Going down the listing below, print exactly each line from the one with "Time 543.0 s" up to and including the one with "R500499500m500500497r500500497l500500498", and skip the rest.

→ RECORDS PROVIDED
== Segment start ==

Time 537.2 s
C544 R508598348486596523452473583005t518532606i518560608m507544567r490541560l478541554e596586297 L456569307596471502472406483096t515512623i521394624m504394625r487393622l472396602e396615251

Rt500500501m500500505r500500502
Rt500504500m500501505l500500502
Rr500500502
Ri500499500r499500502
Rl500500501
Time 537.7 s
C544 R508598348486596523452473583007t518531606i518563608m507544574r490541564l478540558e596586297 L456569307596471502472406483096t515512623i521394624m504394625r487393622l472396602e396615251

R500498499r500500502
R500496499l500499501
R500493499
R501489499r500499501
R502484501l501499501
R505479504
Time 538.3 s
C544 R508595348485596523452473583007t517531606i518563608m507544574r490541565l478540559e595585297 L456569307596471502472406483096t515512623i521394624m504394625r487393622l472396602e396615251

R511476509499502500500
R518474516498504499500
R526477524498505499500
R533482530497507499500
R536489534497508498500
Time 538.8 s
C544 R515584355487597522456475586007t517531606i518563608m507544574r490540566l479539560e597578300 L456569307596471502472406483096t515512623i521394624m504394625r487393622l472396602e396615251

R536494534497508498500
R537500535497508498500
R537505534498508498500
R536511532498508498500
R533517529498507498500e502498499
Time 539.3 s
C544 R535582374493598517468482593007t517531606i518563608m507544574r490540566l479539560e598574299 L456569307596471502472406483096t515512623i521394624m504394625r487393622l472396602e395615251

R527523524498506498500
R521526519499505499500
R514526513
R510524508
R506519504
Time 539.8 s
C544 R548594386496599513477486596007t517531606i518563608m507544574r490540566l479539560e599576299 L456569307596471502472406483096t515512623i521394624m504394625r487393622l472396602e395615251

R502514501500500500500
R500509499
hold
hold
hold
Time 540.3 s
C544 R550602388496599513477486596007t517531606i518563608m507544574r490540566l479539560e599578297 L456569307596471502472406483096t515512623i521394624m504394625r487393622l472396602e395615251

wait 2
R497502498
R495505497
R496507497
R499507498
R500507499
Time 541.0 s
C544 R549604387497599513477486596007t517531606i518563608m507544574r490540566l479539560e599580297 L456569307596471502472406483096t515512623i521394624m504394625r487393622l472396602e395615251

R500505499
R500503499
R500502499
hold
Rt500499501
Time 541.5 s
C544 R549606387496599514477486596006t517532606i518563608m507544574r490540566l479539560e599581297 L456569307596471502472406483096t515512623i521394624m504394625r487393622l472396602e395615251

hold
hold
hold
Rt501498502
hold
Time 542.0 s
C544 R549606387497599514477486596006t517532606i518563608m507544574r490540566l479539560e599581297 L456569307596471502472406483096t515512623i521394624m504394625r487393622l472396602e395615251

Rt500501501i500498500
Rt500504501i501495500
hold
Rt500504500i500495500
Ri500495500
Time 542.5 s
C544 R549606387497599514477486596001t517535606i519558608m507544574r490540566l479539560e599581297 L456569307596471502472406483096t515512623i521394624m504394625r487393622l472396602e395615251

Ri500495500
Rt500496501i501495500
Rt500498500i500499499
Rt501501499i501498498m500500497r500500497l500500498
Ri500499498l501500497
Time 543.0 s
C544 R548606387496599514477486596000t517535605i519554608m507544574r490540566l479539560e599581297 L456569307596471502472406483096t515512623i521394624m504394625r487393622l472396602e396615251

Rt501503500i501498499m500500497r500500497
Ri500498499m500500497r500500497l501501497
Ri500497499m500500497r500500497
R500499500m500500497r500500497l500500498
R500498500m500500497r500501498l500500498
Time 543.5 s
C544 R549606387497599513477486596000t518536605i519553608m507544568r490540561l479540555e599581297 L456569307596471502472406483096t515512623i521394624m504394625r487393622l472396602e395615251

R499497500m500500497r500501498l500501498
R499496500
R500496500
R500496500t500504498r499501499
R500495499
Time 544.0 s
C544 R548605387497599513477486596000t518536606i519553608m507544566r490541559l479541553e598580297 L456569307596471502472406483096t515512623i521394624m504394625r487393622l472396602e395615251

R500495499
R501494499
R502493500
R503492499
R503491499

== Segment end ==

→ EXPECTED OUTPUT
Time 543.0 s
C544 R548606387496599514477486596000t517535605i519554608m507544574r490540566l479539560e599581297 L456569307596471502472406483096t515512623i521394624m504394625r487393622l472396602e396615251

Rt501503500i501498499m500500497r500500497
Ri500498499m500500497r500500497l501501497
Ri500497499m500500497r500500497
R500499500m500500497r500500497l500500498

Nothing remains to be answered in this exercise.